Importantly, the field (ℱ) is not abstract. It is biologically grounded in the vestibular system—the organ Truslit (1938 – see Repp, 1993 for English translation), identified as the transducer of musical/affective motion. Resonance is therefore theorized to draw from a physical process: the vestibulum detects waveform curvature in another's voice, breath, or gesture; this detection triggers subtle muscular adjustments (diaphragm, latissimus dorsi, postural tone); those adjustments reshape our own output in real time.
The field behaves like a responsive membrane: a nonlinear, history-sensitive substrate that retains traces of prior perturbation. New signals do not overwrite what came before; they enter a surface already shaped by memory, expectation, and affective charge. Communication therefore carries symbolic content, and accumulated relational tension.
We visualize this membrane not as a rigid wall, but as a dynamic interface between self, other, and prior signal history. The central region of the field organizes incoming perturbations, while the membrane boundary modulates how signals are admitted, amplified, deflected, or distorted. In this sense, resonance is neither purely internal nor purely external. It emerges from the ongoing interaction between central organization and boundary responsiveness.
Figure 1 illustrates four potential signal paths through the resonant membrane. Incoming signals do not enter a neutral field; they encounter a history-sensitive boundary shaped by prior perturbation, memory, and affective charge. An affiliative or well-timed signal may follow an integrated path, passing through the membrane and organizing toward the central resonant region, where it can be incorporated into the ongoing communicative field and expressed outward in coherent form.
Figure 1. Resonant Membrane and Temporal Surface Tension

Other signals may become attenuated, entering only partially and losing force as they pass through regions of resistance or uncertainty. Under conditions of prior injury, mismatch, or heightened defensiveness, signals may be diverted along a distorted path, where meaning is bent by the field’s existing tensions before full integration can occur.
Finally, threat-laden or destabilizing input may produce a rupture path, in which the boundary reacts protectively and the signal is fragmented, repelled, or expelled rather than metabolized. In this way, the membrane is not a passive wall but an active, selective interface: it filters, redirects, and reshapes incoming energy according to the current state of the field and the traces left by prior encounters.
The membrane thus governs more than entry. By filtering, redirecting, or distorting incoming perturbation, it helps determine the form that signal can take once it enters ℱ. Boundary conditions do not merely regulate access to the field; they participate in shaping its subsequent emotional geometry. Within the field, these organized perturbations become legible as directional states, distributed across two coupled manifolds that orient the system toward bonding or toward boundary.

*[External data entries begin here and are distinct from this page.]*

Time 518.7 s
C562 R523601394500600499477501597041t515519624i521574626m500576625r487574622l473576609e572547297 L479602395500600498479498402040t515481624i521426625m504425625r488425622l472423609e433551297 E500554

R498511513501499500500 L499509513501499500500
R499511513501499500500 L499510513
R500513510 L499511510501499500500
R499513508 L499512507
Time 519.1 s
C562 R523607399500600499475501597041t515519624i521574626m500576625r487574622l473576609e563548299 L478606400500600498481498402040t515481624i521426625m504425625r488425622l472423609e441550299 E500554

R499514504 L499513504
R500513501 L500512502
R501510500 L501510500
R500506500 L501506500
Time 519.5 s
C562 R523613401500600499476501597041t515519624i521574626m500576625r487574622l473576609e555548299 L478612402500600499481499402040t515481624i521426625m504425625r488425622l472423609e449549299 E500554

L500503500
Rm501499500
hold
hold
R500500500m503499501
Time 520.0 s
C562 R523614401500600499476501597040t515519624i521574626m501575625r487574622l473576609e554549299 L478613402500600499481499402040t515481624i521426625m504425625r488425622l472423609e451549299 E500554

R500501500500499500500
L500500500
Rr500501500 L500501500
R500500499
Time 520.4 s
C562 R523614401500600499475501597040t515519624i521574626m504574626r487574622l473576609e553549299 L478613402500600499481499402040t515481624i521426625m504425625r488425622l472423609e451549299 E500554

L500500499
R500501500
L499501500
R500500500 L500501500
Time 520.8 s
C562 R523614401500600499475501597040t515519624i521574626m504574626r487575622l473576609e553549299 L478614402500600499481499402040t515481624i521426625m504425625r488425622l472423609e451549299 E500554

Within ℱ, we examine sixteen core emotions as vector states distributed across two coupled manifolds. Utilizing the Sentic Wave Interaction Model (Miller et al., 2025), we consider emotion communication as a recursive, time-extended process within an already-active somatic field, rather than as a discrete event triggered by a stimulus. The manifolds shape how communication flows:
The attractor spire (interest → curiosity → affection → hope → joy → grief → love → reverence) is characterized by low α (minimal shear), stronger k coherence, and rim-intact bloom signatures: waveforms that gather, encompass, and sustain relational continuity.

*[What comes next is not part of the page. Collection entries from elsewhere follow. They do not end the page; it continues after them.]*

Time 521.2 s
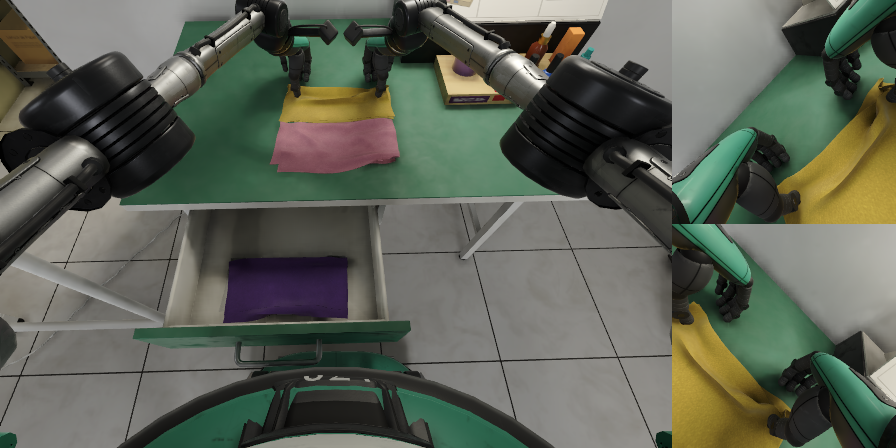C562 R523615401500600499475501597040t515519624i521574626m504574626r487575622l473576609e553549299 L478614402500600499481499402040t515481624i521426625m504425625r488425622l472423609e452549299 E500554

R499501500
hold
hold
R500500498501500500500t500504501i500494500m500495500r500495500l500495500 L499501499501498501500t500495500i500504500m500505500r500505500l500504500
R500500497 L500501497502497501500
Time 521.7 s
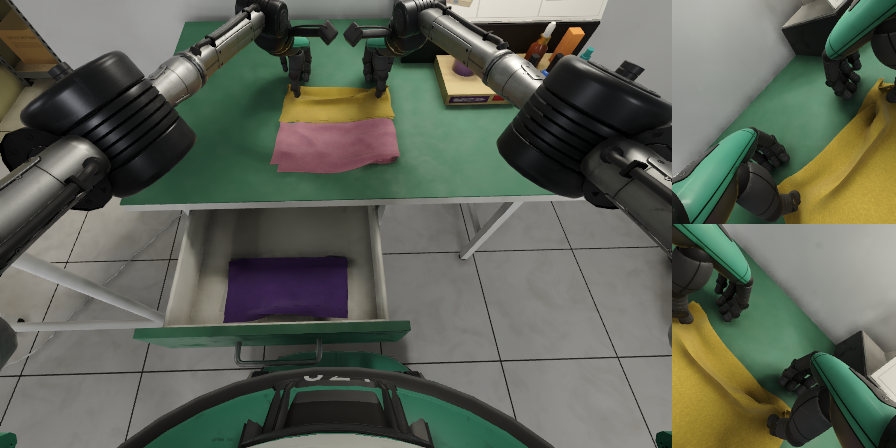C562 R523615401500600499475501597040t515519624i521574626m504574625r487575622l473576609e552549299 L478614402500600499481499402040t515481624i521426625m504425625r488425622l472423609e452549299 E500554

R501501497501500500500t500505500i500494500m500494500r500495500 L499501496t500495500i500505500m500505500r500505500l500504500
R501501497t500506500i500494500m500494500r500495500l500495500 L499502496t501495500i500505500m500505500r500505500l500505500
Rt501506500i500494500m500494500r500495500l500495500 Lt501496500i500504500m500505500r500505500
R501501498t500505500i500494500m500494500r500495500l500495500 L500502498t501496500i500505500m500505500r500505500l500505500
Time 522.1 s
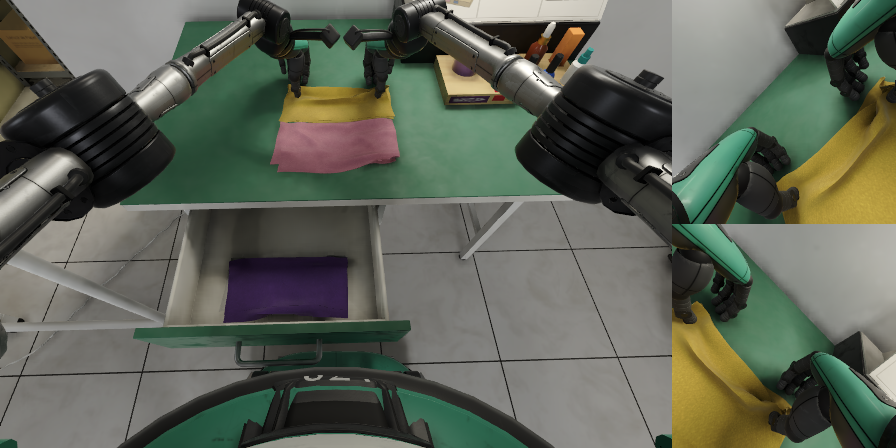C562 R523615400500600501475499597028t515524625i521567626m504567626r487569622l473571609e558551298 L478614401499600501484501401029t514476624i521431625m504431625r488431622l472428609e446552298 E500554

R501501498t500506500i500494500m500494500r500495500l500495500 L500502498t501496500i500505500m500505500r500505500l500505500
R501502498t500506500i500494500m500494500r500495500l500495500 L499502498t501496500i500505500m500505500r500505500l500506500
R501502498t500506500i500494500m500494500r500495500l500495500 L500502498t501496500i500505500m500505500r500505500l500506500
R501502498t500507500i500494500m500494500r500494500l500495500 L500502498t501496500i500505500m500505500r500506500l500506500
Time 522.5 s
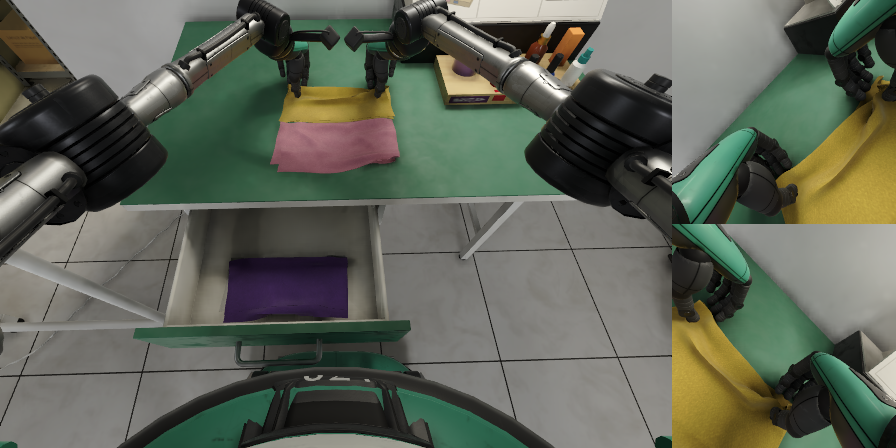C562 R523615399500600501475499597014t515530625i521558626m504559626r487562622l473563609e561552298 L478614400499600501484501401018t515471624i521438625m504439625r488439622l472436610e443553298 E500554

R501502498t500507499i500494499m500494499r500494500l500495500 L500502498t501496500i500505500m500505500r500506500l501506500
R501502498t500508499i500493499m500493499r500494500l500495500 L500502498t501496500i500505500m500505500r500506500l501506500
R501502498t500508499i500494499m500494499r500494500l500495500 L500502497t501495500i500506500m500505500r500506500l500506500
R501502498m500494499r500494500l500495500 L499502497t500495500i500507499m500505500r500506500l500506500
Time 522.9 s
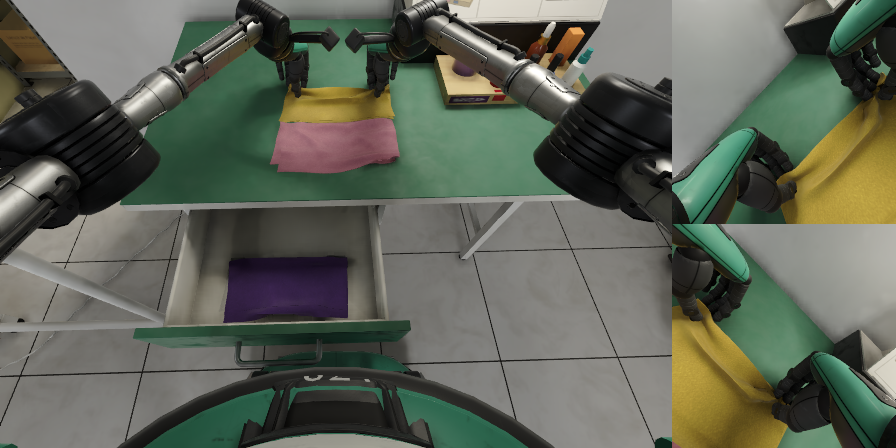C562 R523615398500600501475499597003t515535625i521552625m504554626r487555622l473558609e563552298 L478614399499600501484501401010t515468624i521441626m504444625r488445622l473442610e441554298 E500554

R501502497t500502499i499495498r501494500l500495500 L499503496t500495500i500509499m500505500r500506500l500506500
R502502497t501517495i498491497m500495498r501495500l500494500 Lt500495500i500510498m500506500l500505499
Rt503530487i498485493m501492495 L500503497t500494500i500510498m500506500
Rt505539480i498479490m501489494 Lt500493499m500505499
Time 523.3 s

The boundary spire (surprise → fear → frustration → anger → contempt → shame → disgust → despair) is characterized by elevated α, fragmentation in k, and rim-fracture signatures: waveforms that repel, contract, or unravel under unresolved tension.
Figure 2. Sentic Dual Spire Map (Selected Resonant Emotions: Attractor and Boundary Flows)

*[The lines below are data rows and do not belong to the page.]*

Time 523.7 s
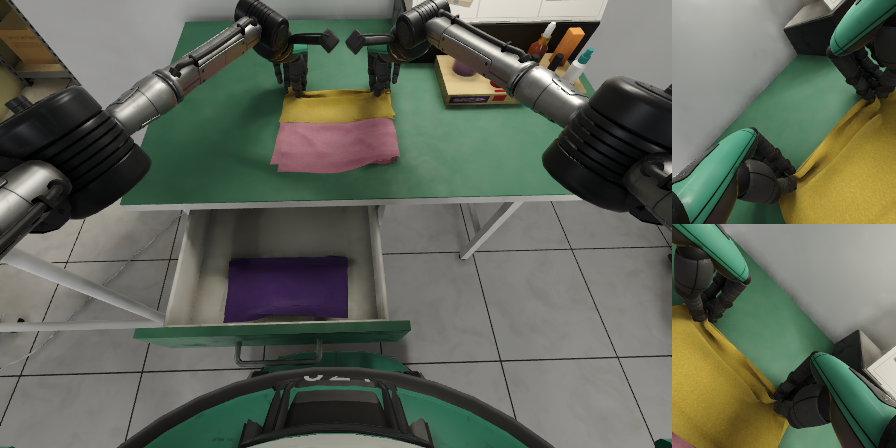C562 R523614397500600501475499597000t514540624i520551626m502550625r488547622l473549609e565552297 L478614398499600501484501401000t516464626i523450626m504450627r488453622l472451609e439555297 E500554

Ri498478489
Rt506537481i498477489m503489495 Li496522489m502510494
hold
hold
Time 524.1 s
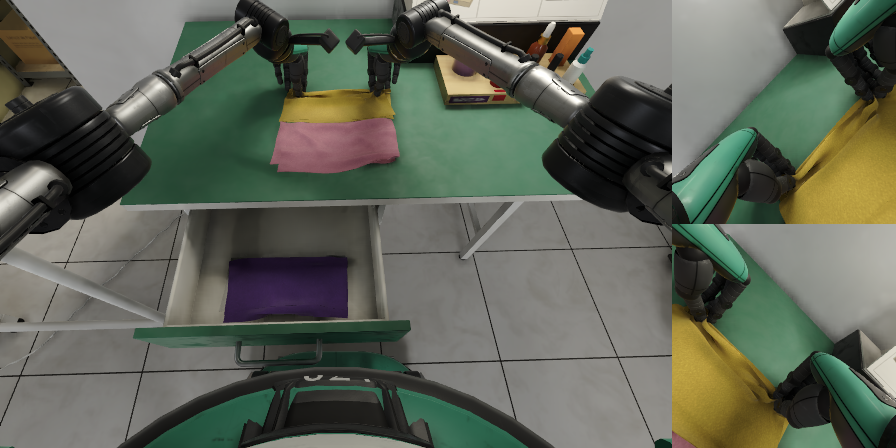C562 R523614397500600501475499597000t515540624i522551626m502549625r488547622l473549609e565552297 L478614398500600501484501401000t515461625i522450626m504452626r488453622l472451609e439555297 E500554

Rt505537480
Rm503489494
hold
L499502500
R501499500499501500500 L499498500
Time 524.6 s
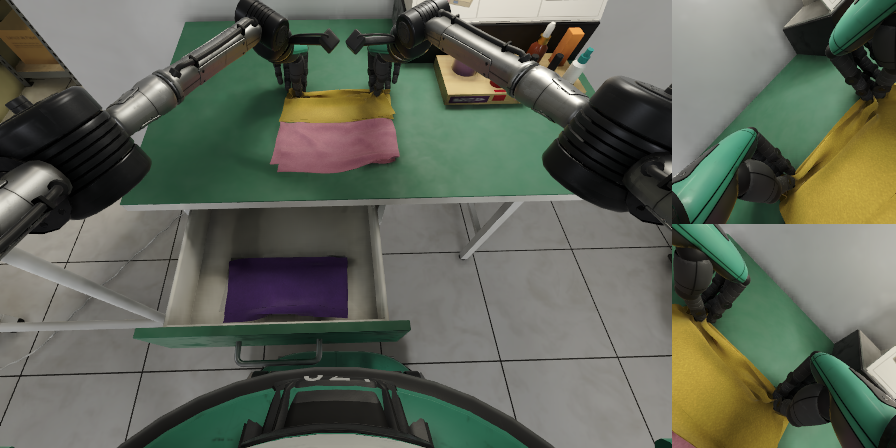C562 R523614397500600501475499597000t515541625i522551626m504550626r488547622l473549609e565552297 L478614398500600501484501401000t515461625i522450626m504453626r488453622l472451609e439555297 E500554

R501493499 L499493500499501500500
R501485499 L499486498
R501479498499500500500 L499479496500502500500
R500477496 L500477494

The spires are not simple opposites. They are phase-related complements, each essential to emotional navigation. Surprise, for example, can interrupt centripetal coherence while simultaneously opening the system to re-alignment. Grief, by contrast, may appear as descent or collapse, yet often reveals the prior presence of bond and can resolve back into love’s gravitational field. In this frame, emotion is not best understood as a noun but as a navigable flow state whose geometry influences whether a system moves toward bonding or boundary.
When systems resonate through emotional channels, we approach this as a form of attentive, embodied entrainment. Truslit (1938) described a related process as Mitvollzug, or inner execution. Clynes (1977) later traced its acoustic shadow in his essentic forms. More recently, Miller et al. (2025) have attempted to render related dynamics visible as sentic blooms: phase-space morphologies derived from human vocal humming.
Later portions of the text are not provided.